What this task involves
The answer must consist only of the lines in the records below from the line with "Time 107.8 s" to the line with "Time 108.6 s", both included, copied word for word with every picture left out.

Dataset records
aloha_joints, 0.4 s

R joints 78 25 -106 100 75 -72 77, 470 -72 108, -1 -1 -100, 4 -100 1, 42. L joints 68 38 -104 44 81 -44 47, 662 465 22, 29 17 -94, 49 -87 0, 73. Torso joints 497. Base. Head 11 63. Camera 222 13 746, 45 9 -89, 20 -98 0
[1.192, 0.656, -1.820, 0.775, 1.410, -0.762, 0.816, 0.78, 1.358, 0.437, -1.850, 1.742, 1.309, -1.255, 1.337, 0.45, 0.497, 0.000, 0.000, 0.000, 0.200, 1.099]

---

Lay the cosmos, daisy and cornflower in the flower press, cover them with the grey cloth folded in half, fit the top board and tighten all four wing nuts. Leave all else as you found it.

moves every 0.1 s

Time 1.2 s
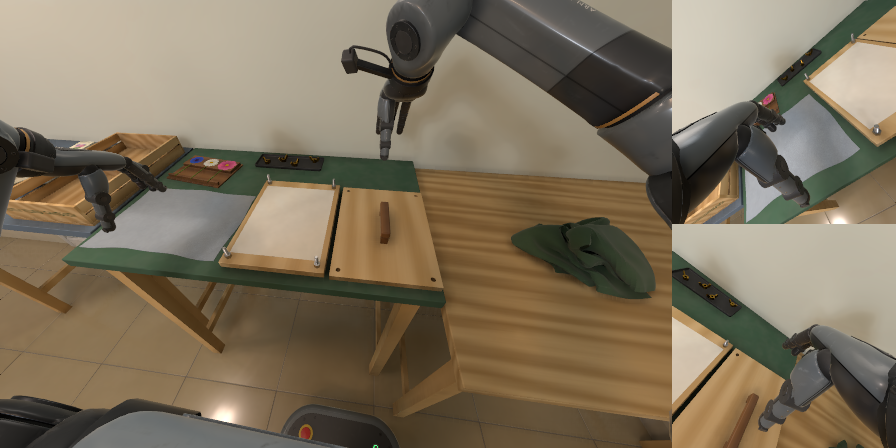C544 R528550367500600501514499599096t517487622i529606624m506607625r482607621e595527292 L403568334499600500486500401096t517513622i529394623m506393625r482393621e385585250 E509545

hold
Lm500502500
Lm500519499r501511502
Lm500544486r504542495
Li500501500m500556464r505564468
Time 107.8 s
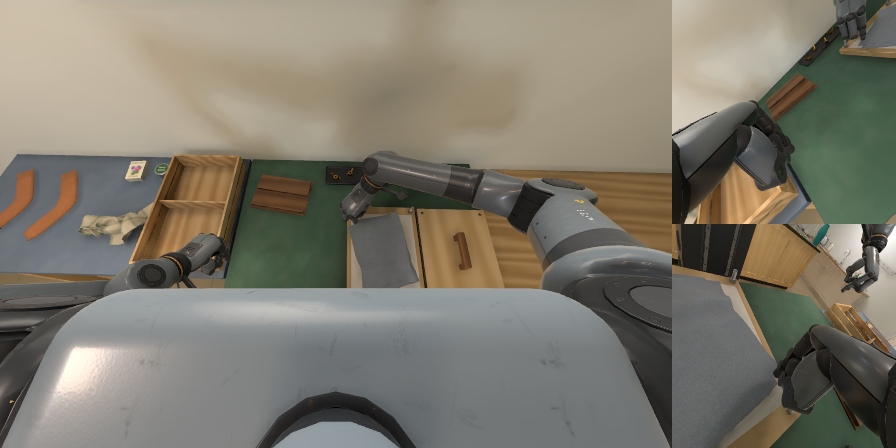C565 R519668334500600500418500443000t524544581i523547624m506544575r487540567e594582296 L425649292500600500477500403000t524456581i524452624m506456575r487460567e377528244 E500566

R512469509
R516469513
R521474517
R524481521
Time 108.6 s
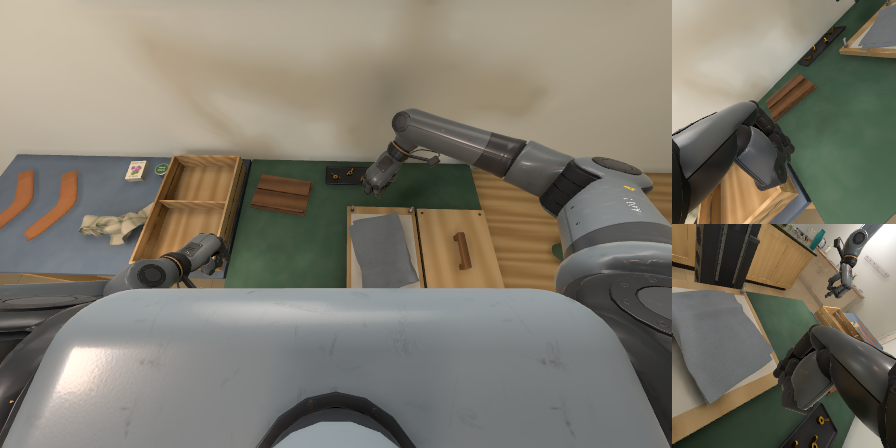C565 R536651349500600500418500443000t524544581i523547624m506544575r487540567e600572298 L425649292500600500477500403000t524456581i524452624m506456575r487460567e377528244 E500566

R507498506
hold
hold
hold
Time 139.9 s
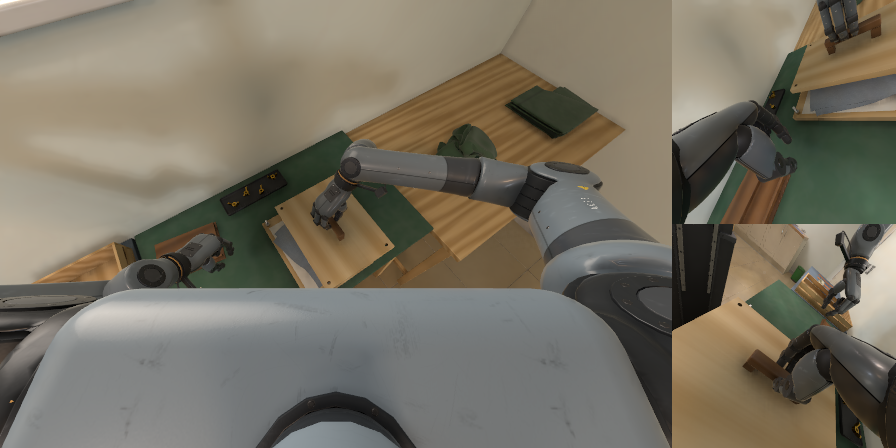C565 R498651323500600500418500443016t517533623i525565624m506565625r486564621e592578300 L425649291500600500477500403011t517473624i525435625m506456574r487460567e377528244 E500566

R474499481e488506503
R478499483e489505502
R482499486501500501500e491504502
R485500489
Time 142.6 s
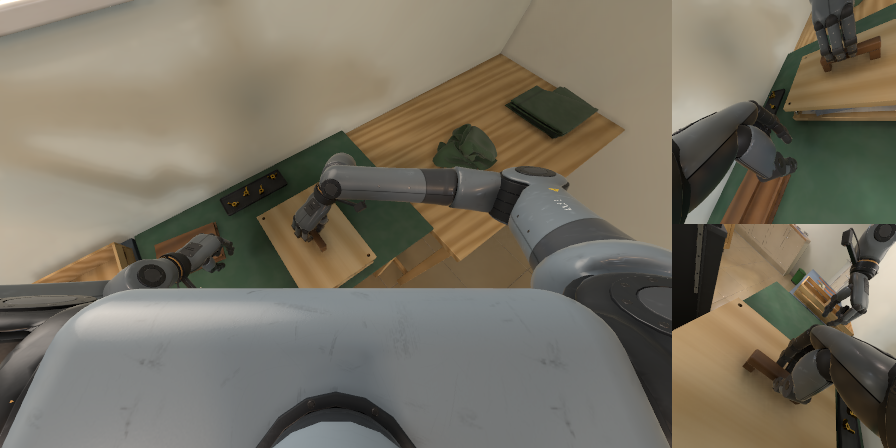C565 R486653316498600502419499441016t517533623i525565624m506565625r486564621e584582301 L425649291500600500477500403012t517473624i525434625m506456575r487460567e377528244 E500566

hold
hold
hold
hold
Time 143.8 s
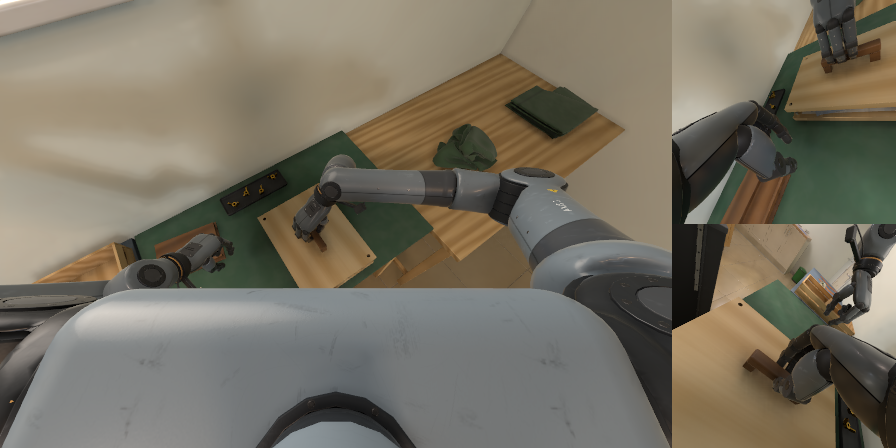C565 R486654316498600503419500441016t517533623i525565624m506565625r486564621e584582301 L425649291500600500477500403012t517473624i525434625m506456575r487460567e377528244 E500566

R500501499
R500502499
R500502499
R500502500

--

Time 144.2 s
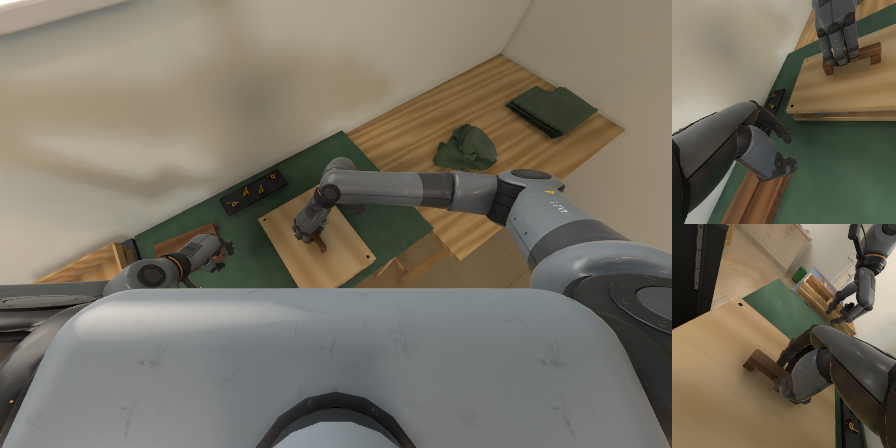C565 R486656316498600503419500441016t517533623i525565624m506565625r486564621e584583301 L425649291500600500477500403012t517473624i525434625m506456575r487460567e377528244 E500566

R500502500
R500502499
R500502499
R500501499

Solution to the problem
Time 107.8 s
C565 R519668334500600500418500443000t524544581i523547624m506544575r487540567e594582296 L425649292500600500477500403000t524456581i524452624m506456575r487460567e377528244 E500566

R512469509
R516469513
R521474517
R524481521
Time 108.6 s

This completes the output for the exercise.